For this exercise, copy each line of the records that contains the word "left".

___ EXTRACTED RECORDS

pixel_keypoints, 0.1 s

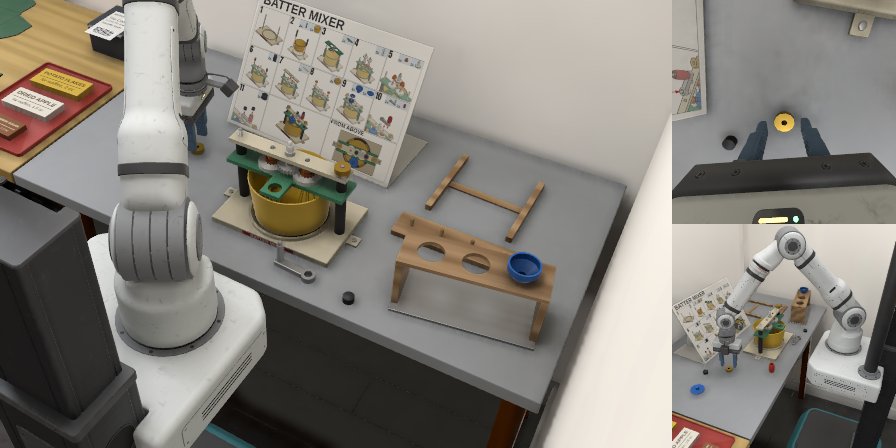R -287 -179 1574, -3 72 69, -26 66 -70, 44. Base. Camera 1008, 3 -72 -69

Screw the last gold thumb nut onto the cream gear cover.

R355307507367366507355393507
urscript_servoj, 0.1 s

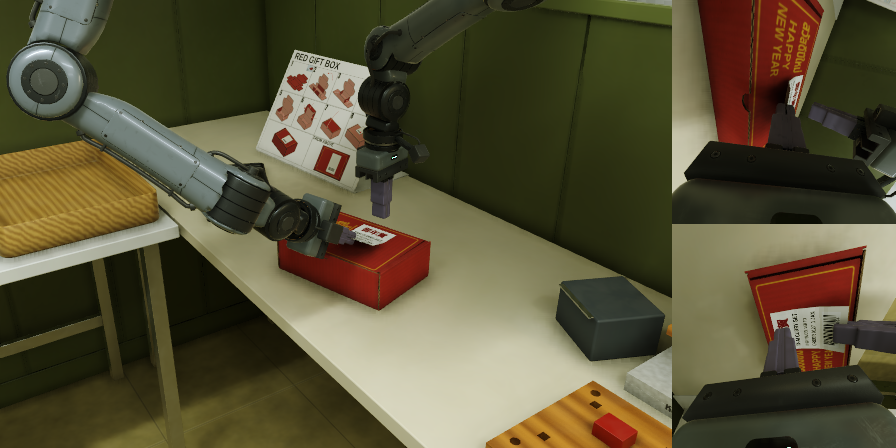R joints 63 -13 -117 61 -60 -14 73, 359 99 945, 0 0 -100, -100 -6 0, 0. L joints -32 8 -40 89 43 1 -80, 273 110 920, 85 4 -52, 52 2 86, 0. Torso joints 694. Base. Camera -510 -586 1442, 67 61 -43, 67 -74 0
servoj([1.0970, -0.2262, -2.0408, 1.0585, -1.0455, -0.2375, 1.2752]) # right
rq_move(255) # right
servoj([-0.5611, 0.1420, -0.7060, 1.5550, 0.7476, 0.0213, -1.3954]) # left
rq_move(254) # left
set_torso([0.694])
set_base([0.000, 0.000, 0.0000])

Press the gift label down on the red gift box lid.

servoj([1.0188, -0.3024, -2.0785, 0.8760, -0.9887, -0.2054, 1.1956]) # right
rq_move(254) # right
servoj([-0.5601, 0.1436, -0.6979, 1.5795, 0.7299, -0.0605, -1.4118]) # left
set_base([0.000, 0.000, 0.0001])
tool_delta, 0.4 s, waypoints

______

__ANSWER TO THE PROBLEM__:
servoj([-0.5611, 0.1420, -0.7060, 1.5550, 0.7476, 0.0213, -1.3954]) # left
rq_move(254) # left
servoj([-0.5601, 0.1436, -0.6979, 1.5795, 0.7299, -0.0605, -1.4118]) # left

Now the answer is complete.